Я отвела глаза, однако боковым зрением продолжала наблюдать за супругом. Вид у него был весьма мрачный.
– У нас есть что-нибудь пожевать? Что-то я проголодался, – сказал он, не ожидая ответа.
Лиам встал и вышел из спальни. Я легла и смахнула со щеки слезу. Я понимала, что нельзя больше скрывать от него мое состояние, тем более что я могла в любой момент лишиться малыша. Если это случится, Лиам очень сильно разозлится, что я ничего ему не сказала.

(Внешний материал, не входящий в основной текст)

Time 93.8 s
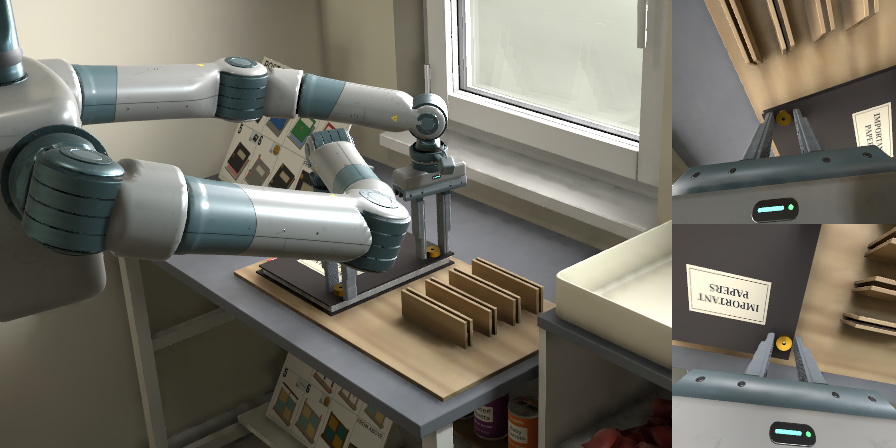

Он вернулся довольно скоро с ломтем хлеба и куском холодного вареного мяса, сел в кресло, закинул ноги на изножье кровати и стал есть, то и дело поглядывая на меня. Проглотив последний кусок, он потянулся и закинул руки за голову.
– Кейтлин, по-моему, мы договорились, что не станем врать друг другу и не будем ничего друг от друга скрывать. Или ты забыла? Я – твой порт, твой якорь, твое плечо. Кстати, ты ведь сама этого хотела…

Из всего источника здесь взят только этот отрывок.